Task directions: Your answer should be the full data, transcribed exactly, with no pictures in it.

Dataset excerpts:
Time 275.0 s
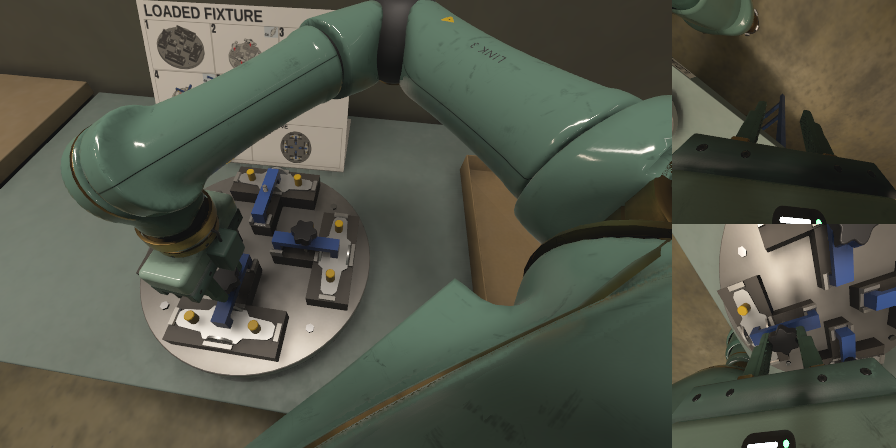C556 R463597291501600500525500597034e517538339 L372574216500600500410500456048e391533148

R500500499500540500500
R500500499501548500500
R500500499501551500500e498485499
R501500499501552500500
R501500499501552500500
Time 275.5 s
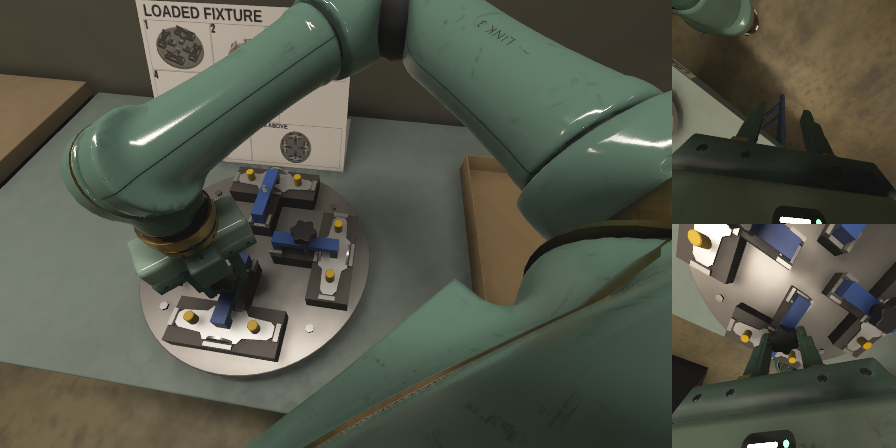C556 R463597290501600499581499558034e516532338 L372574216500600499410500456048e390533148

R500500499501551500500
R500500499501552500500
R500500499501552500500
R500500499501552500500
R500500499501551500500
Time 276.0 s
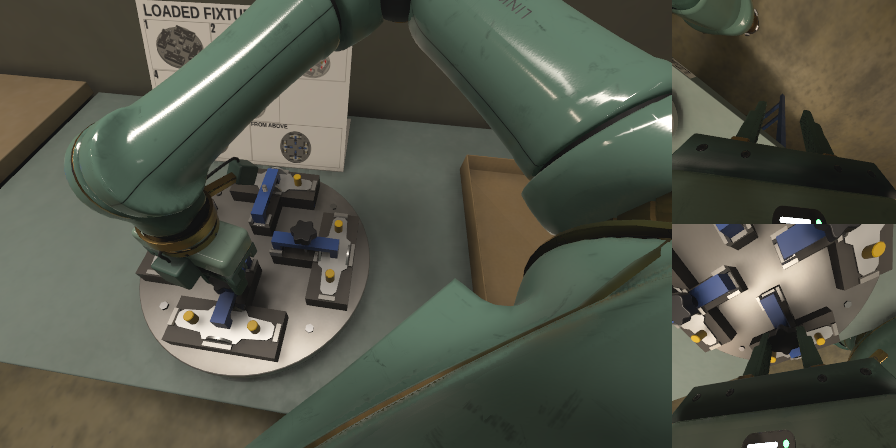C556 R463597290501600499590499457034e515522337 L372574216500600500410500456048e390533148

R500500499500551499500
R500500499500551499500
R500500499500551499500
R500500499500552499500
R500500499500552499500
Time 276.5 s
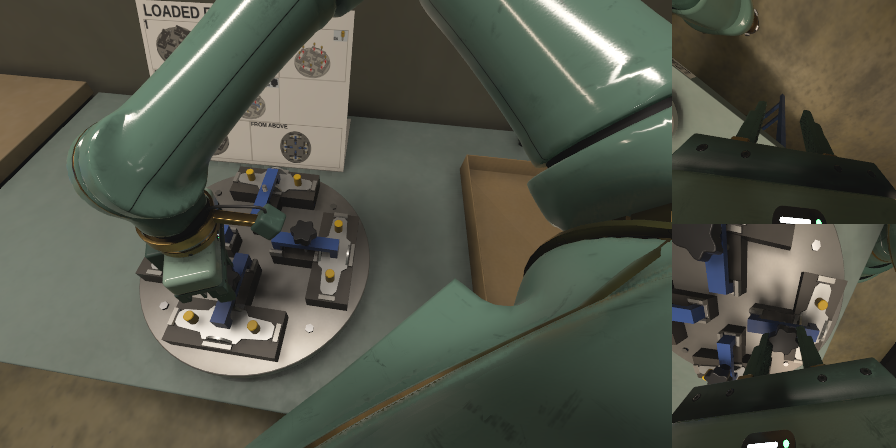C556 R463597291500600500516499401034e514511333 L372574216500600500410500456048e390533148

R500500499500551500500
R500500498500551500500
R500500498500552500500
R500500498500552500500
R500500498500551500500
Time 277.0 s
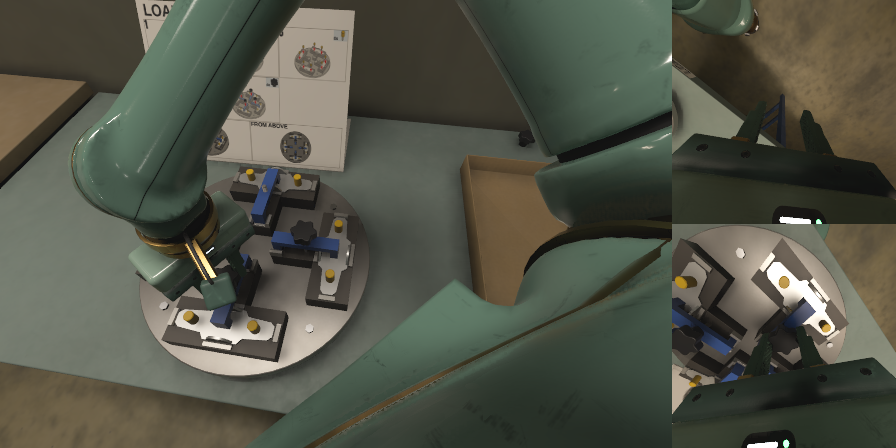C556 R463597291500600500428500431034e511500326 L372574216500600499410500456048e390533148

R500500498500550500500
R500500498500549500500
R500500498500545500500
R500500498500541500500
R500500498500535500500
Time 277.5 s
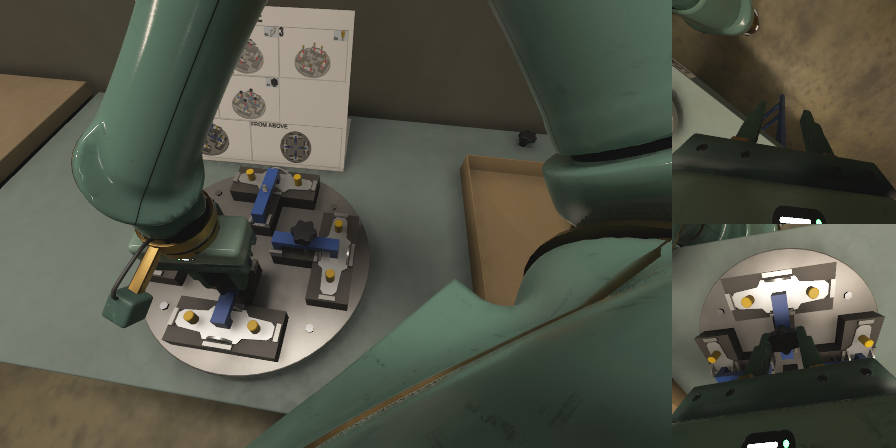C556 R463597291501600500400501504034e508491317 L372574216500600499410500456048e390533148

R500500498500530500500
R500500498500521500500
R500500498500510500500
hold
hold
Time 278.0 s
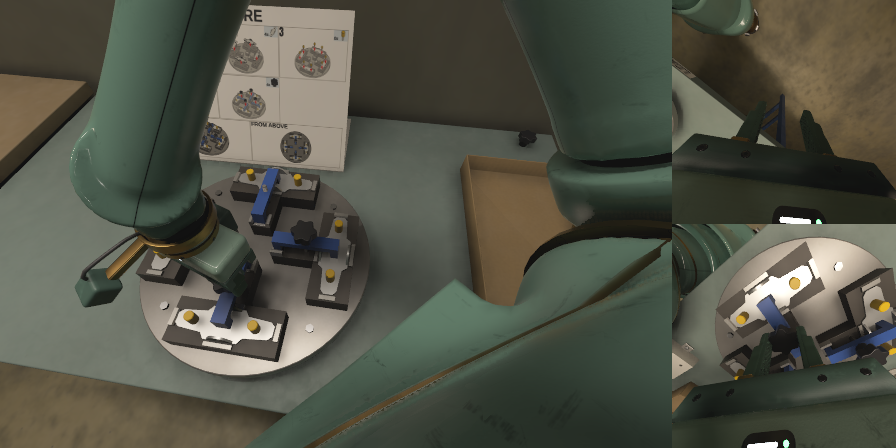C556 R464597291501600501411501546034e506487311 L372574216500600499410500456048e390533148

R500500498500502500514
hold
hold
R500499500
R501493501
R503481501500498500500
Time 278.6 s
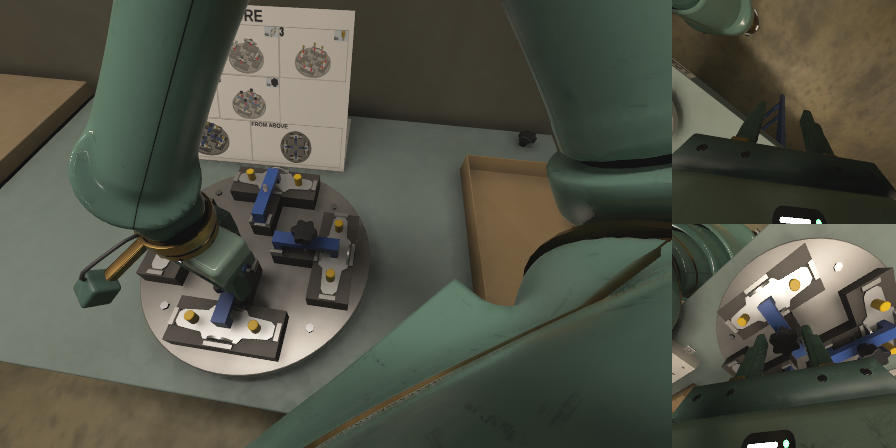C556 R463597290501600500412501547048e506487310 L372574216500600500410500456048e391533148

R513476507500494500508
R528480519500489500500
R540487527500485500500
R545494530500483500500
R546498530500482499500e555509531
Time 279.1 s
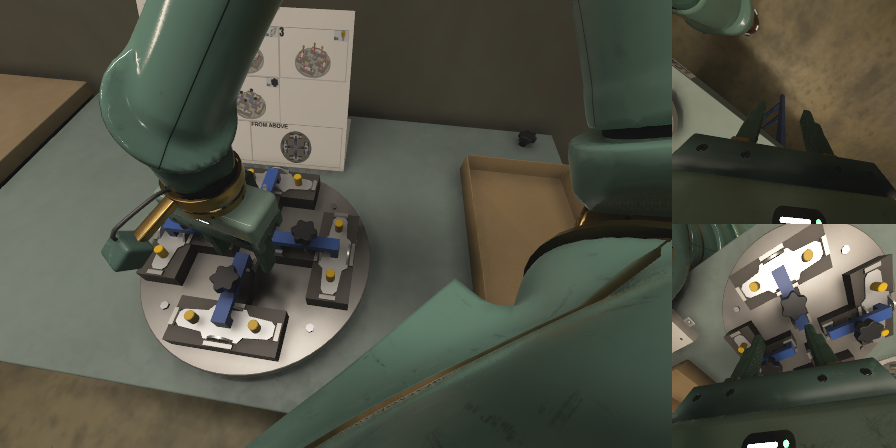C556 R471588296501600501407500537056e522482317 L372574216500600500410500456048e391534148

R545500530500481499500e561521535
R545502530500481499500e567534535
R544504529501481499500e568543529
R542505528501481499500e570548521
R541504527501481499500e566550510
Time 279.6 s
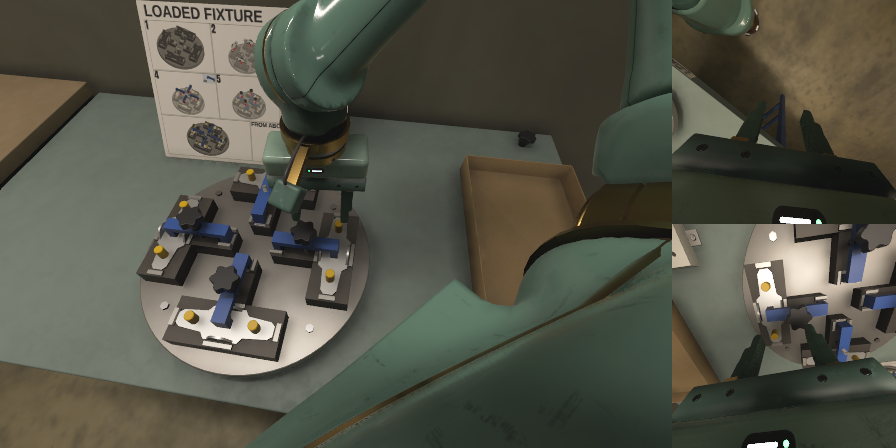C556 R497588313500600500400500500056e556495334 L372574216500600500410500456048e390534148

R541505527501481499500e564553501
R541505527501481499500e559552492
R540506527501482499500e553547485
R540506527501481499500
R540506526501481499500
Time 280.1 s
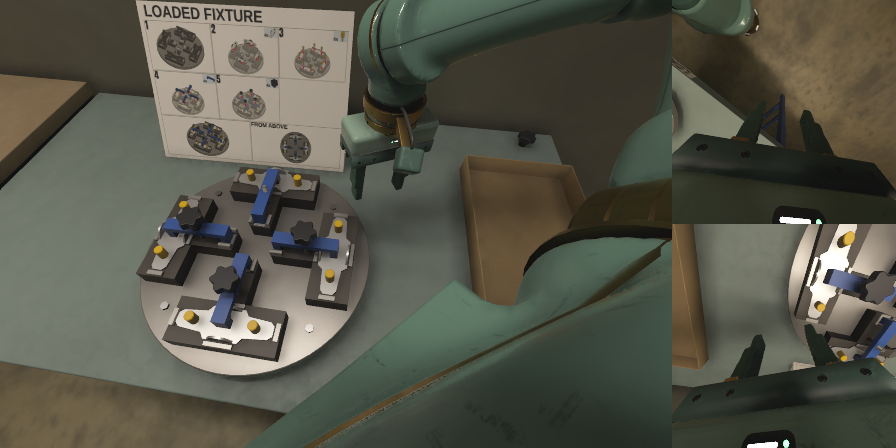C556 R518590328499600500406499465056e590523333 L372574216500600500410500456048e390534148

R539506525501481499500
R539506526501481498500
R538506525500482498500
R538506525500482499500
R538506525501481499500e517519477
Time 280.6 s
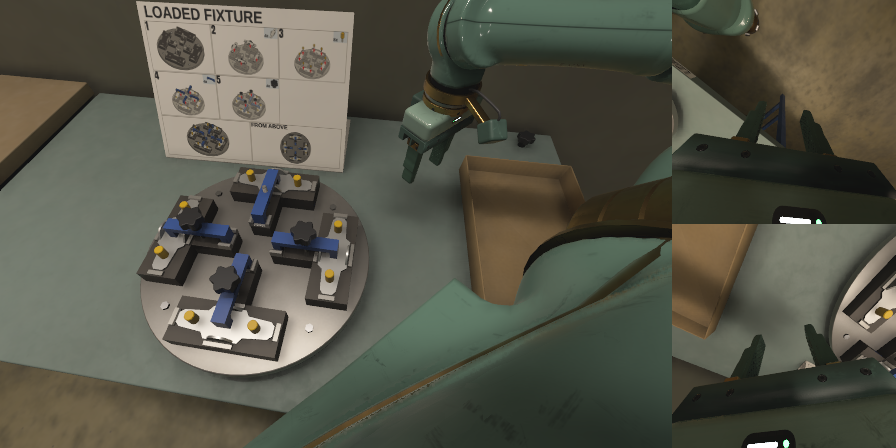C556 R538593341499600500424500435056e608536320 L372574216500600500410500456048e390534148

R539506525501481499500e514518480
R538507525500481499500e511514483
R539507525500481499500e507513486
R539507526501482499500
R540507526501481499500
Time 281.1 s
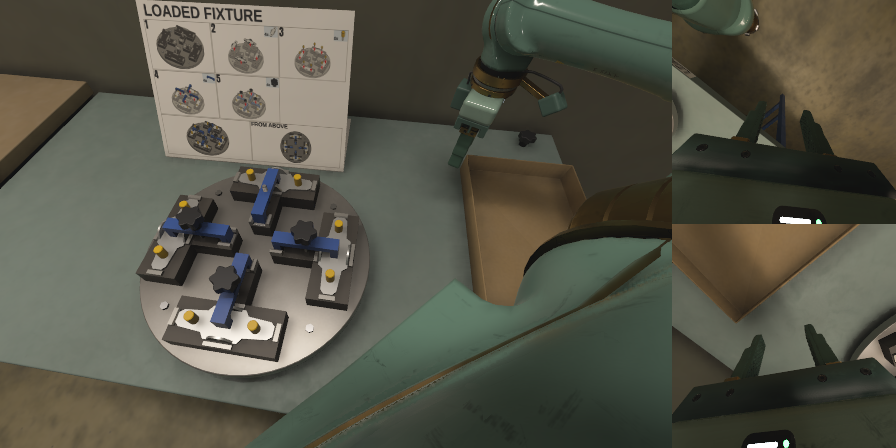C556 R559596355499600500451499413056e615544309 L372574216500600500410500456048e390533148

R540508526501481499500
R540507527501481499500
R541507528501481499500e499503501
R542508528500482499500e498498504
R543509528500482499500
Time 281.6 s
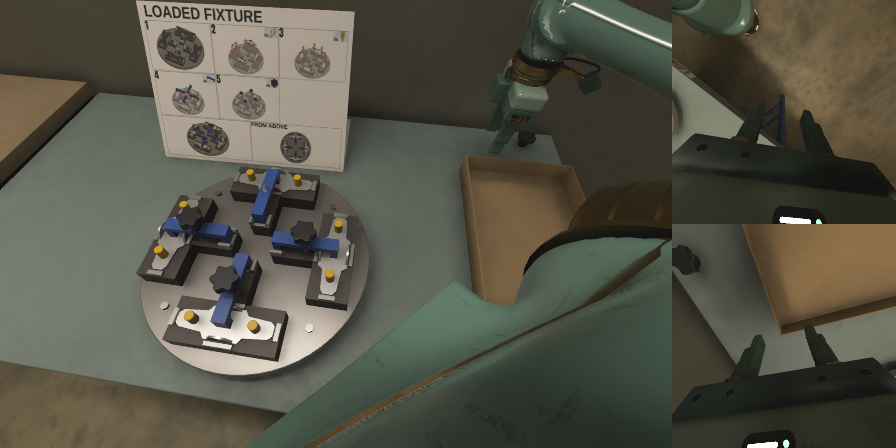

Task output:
Time 275.0 s
C556 R463597291501600500525500597034e517538339 L372574216500600500410500456048e391533148

R500500499500540500500
R500500499501548500500
R500500499501551500500e498485499
R501500499501552500500
R501500499501552500500
Time 275.5 s
C556 R463597290501600499581499558034e516532338 L372574216500600499410500456048e390533148

R500500499501551500500
R500500499501552500500
R500500499501552500500
R500500499501552500500
R500500499501551500500
Time 276.0 s
C556 R463597290501600499590499457034e515522337 L372574216500600500410500456048e390533148

R500500499500551499500
R500500499500551499500
R500500499500551499500
R500500499500552499500
R500500499500552499500
Time 276.5 s
C556 R463597291500600500516499401034e514511333 L372574216500600500410500456048e390533148

R500500499500551500500
R500500498500551500500
R500500498500552500500
R500500498500552500500
R500500498500551500500
Time 277.0 s
C556 R463597291500600500428500431034e511500326 L372574216500600499410500456048e390533148

R500500498500550500500
R500500498500549500500
R500500498500545500500
R500500498500541500500
R500500498500535500500
Time 277.5 s
C556 R463597291501600500400501504034e508491317 L372574216500600499410500456048e390533148

R500500498500530500500
R500500498500521500500
R500500498500510500500
hold
hold
Time 278.0 s
C556 R464597291501600501411501546034e506487311 L372574216500600499410500456048e390533148

R500500498500502500514
hold
hold
R500499500
R501493501
R503481501500498500500
Time 278.6 s
C556 R463597290501600500412501547048e506487310 L372574216500600500410500456048e391533148

R513476507500494500508
R528480519500489500500
R540487527500485500500
R545494530500483500500
R546498530500482499500e555509531
Time 279.1 s
C556 R471588296501600501407500537056e522482317 L372574216500600500410500456048e391534148

R545500530500481499500e561521535
R545502530500481499500e567534535
R544504529501481499500e568543529
R542505528501481499500e570548521
R541504527501481499500e566550510
Time 279.6 s
C556 R497588313500600500400500500056e556495334 L372574216500600500410500456048e390534148

R541505527501481499500e564553501
R541505527501481499500e559552492
R540506527501482499500e553547485
R540506527501481499500
R540506526501481499500
Time 280.1 s
C556 R518590328499600500406499465056e590523333 L372574216500600500410500456048e390534148

R539506525501481499500
R539506526501481498500
R538506525500482498500
R538506525500482499500
R538506525501481499500e517519477
Time 280.6 s
C556 R538593341499600500424500435056e608536320 L372574216500600500410500456048e390534148

R539506525501481499500e514518480
R538507525500481499500e511514483
R539507525500481499500e507513486
R539507526501482499500
R540507526501481499500
Time 281.1 s
C556 R559596355499600500451499413056e615544309 L372574216500600500410500456048e390533148

R540508526501481499500
R540507527501481499500
R541507528501481499500e499503501
R542508528500482499500e498498504
R543509528500482499500
Time 281.6 s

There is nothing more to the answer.